Una mujer en llamas
Una enfermedad autoinmune, una sudadera y un frasco de crema: lo que cargo para sobrevivir.
—¿Tú crees que sobrevivirías si llegara el apocalipsis?
—Ni de chiste —pensé, mientras sonreía educadamente y escuchaba a mis amigas enumerar las razones por las que ellas sí lo lograrían. Yo sabía la verdad: si algún día dejaban de fabricar ciertas cremas especiales para el cuerpo, probablemente no la contaría.
Hace unos días, desperté sintiendo algo que no había sentido en años. Empezó como una sensación levemente familiar en la parte trasera de la cabeza. Antes, solo lo había sentido en lugares como detrás de la rodilla, dentro del codo o en el pie—nunca en la cabeza.

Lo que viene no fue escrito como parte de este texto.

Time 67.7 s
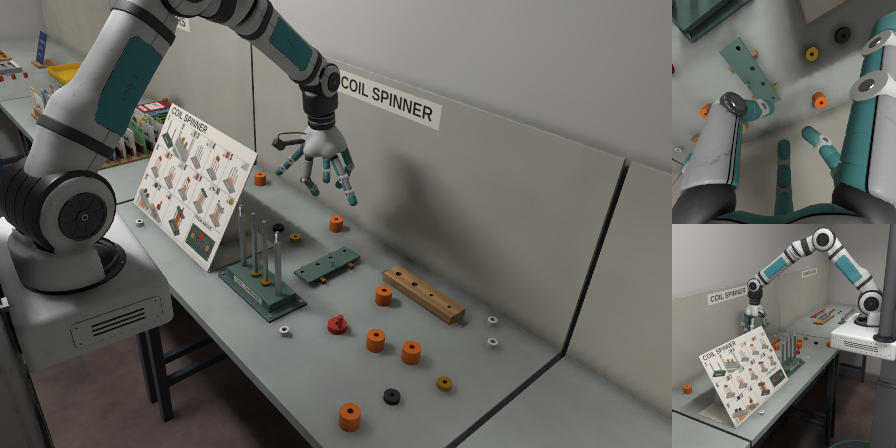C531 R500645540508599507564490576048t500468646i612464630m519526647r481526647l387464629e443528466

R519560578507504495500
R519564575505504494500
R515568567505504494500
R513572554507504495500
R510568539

—Qué raro —pensé, acostada en la oscuridad de mi cuarto. Mis manos se movieron hacia la nuca—y ahí estaba. Líquido. Una humedad que no sentía desde que tenía diez o doce años.

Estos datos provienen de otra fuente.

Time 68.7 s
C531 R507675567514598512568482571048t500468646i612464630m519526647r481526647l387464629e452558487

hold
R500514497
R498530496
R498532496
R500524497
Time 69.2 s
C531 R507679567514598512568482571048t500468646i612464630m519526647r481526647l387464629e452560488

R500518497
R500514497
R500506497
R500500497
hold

Tal vez no era nada. Tal vez lo estaba imaginando. Pero entonces encendí la luz.
Sangre.
Mucha sangre.
En la almohada, en las sábanas, en mi mano. Una mancha rojiza oscura—como una escena de película de terror.
—Chin…
Había vuelto a pasar. El efecto Cenicienta se había desvanecido. Ya casi era medianoche, y esta vez, se me había olvidado cómo detenerlo.
Nada es lo que parece
Nunca he tenido el valor de hablar o escribir sobre esto. Me da un miedo profundo pensar en cómo podrían reaccionar las personas a mi alrededor. He escuchado historias de gente que pierde su trabajo, amistades, incluso relaciones amorosas. Me asusta pensar a cuántos podría alejar… o cuántos podrían alejarse de mí.

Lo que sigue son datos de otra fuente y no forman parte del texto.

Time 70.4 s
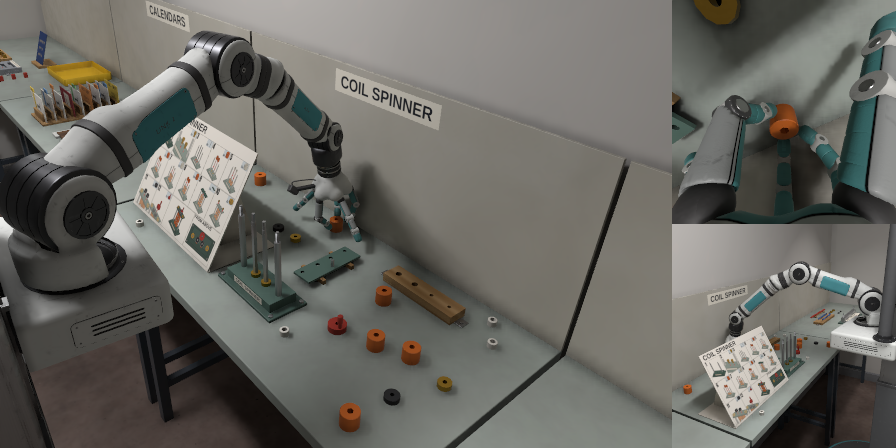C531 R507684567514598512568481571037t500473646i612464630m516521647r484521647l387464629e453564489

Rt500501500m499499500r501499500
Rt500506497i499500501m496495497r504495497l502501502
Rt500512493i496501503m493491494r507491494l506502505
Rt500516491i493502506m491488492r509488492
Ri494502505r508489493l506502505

Porque la verdad es que no soy quien parezco ser.
Soy una especie de Cenicienta disfrazada—pero no la que consigue un vestido y un príncipe—sino la que vive escondida entre las sombras. O quizá soy la bestia. Así me han hecho sentir.
Sufro de dermatitis atópica severa. Desde el día en que nací.
Déjame hacer una pausa aquí.
“¿Qué es la dermatitis atópica?” — Tal vez te estés haciendo esa pregunta, así que intentaré explicarlo lo mejor posible.
“La dermatitis atópica es una enfermedad autoinmune y crónica caracterizada por inflamación de la piel, enrojecimiento, comezón y agrietamiento.”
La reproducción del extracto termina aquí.